David Shambaugh, Director of the China Program at George Washington University, disagrees. He argues that China "has a very long way to go before it becomes - if it ever becomes - a true global power." According to him, "China will never rule the world." The reason, according to the author, is not merely economic. The book argues that China lacks close friends or allies, and that China is not normatively integrated into the community of nations. It lacks a military network similar to that of the United States. Furthermore, its reactive foreign policy keep it from taking the initiative, leaving its diplomatic footprint smaller than its economic weight would suggest. Above all, China has no soft power - its cultural products fail to set global trends like that of the United States. 

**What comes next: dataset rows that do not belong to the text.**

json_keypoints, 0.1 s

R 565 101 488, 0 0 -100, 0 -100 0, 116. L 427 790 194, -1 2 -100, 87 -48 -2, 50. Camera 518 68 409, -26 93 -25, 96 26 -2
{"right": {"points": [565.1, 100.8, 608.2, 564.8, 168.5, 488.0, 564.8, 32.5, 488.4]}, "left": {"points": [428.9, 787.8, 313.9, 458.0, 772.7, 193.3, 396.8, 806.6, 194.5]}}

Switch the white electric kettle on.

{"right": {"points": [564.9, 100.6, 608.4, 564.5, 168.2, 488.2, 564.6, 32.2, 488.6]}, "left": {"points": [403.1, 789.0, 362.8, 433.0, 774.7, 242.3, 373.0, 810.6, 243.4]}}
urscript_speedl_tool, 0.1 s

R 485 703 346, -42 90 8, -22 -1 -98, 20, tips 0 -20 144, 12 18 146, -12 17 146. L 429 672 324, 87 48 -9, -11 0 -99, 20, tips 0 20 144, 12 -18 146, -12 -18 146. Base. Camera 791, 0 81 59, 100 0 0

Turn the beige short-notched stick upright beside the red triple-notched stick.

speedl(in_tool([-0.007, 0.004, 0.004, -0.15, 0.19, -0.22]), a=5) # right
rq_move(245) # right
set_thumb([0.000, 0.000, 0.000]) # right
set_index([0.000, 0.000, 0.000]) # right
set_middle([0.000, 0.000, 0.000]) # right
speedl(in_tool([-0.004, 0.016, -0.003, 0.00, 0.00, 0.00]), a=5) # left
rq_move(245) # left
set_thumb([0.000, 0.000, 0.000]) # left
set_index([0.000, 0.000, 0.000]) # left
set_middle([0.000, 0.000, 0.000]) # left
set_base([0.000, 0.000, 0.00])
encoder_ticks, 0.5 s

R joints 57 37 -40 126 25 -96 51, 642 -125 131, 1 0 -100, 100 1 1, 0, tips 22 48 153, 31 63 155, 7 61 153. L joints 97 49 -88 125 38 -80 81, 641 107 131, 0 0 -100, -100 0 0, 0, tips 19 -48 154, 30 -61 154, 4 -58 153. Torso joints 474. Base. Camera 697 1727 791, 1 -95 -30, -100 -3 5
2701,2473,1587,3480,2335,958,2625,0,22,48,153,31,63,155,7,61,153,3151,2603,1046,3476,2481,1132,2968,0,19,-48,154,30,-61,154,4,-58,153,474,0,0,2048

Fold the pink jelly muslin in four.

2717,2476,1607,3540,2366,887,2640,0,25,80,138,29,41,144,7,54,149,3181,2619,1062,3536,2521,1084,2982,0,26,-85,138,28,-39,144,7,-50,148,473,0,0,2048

Adopting Joseph Nye's argument that resources do not constitute power unless they can be used to influence actors or the outcome of a situation, Shambaugh argues that China is a global actor without yet being a global power. Perhaps most provocatively, the author argues that "one does not see Beijing proactively and positively trying to resolve any global problem." 

This points to an interesting debate about how to define power in international relations. Is cultural influence a necessary ingredient to be a global power? Would it not be natural that Chinese culture would be met with skepticism in a world strongly influenced by Western cultural norms?

In addition, Shambaugh's overall argument seems to assume that China's economic rise does not increase its capacity to influence others. Yes, China has only a limited number of leading multinational corporations and is only the world’s fifth-largest overseas investor, yet this will inevitably change in the coming decades. China's soft power is certain to increase as its economy becomes more powerful. Conscious of this, the government in Beijing is financing a growing number of Confucius Institutes around the world. The number of university students studying Mandarin across the world will dramatically increase, leading to a greater comprehension of Chinese society and culture. 

I therefore tend to disagree with Shambaugh's suggestion that the hype about China's rise is unwarranted. China clearly faces enormous challenges, unlike the United States a century ago. China's way to the top will thus be far more difficult and less predictable. And yet, paradoxically, China Goes Global provides simply too many statistics in favor of China's dominance to agree that it is only a partial power. 

Irrespective of such questions, Shambaugh's book is extremely well written and researched, providing the reader relatively balanced and comprehensive overview of China's role in the world and about the internal debate in China - a debate which remains opaque and little understood.